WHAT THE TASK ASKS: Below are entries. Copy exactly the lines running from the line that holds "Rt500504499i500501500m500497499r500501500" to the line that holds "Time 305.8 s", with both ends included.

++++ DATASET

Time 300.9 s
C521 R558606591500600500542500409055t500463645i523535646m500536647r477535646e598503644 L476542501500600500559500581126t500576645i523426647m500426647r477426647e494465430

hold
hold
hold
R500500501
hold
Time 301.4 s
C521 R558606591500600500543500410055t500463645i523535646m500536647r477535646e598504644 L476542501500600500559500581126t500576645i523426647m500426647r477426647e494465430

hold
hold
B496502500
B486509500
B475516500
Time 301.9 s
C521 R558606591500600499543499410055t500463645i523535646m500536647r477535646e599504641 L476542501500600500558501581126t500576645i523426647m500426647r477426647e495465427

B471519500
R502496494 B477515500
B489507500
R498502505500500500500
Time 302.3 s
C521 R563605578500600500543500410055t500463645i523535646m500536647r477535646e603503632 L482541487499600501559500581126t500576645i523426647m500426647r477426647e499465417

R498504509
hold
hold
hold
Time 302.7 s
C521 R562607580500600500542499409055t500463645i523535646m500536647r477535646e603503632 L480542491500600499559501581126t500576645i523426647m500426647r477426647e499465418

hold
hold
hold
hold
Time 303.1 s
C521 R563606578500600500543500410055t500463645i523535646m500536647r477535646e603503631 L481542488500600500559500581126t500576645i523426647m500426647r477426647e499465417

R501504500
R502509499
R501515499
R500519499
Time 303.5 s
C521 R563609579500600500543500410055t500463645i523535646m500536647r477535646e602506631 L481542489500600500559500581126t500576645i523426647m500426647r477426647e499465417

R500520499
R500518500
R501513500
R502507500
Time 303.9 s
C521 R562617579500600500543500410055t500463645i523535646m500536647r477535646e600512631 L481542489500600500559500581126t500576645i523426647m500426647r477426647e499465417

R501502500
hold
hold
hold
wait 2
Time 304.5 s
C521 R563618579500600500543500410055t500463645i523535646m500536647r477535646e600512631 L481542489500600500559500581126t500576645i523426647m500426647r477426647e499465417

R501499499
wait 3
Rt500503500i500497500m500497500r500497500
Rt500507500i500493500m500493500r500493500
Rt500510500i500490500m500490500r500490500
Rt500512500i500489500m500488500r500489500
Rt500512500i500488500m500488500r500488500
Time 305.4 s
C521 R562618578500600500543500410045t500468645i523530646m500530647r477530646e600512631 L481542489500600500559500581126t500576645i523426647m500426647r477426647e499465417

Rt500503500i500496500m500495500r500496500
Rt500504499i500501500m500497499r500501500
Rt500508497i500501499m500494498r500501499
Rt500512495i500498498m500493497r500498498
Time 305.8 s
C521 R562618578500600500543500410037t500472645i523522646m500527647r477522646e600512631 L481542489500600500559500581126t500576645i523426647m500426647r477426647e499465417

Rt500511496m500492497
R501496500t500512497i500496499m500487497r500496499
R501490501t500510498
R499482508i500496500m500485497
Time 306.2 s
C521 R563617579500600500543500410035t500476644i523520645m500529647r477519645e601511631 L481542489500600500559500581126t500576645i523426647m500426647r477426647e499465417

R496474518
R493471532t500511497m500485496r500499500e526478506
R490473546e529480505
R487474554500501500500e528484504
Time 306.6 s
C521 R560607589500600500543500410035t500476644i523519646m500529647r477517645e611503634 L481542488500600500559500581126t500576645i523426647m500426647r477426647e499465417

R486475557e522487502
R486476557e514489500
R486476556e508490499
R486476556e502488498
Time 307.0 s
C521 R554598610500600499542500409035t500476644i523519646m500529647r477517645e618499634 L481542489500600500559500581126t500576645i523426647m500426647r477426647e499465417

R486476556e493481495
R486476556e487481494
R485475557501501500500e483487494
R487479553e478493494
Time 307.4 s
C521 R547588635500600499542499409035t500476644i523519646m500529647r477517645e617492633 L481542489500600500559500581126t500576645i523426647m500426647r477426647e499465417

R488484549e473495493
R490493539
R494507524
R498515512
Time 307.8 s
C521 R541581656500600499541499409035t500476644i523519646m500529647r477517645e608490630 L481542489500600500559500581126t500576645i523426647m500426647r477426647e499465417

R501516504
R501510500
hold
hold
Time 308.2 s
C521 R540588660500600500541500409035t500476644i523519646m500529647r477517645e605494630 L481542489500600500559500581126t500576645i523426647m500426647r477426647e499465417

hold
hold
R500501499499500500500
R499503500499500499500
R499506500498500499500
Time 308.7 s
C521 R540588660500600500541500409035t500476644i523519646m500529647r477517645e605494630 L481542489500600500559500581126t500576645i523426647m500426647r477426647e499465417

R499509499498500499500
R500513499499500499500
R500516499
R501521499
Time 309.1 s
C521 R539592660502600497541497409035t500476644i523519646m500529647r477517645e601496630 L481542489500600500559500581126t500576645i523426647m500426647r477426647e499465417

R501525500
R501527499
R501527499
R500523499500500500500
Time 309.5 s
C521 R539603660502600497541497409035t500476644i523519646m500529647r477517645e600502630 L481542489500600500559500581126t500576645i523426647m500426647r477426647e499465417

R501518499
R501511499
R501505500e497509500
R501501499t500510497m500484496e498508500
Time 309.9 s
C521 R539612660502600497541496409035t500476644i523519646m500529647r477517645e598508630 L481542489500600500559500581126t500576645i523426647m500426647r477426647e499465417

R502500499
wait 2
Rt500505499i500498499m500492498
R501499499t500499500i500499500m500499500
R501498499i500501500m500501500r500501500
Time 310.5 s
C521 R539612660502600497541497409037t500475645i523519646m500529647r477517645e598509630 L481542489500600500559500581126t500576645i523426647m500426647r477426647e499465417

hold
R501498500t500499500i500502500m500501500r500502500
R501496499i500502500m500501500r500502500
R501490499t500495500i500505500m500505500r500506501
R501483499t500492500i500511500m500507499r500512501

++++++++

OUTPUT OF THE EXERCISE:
Rt500504499i500501500m500497499r500501500
Rt500508497i500501499m500494498r500501499
Rt500512495i500498498m500493497r500498498
Time 305.8 s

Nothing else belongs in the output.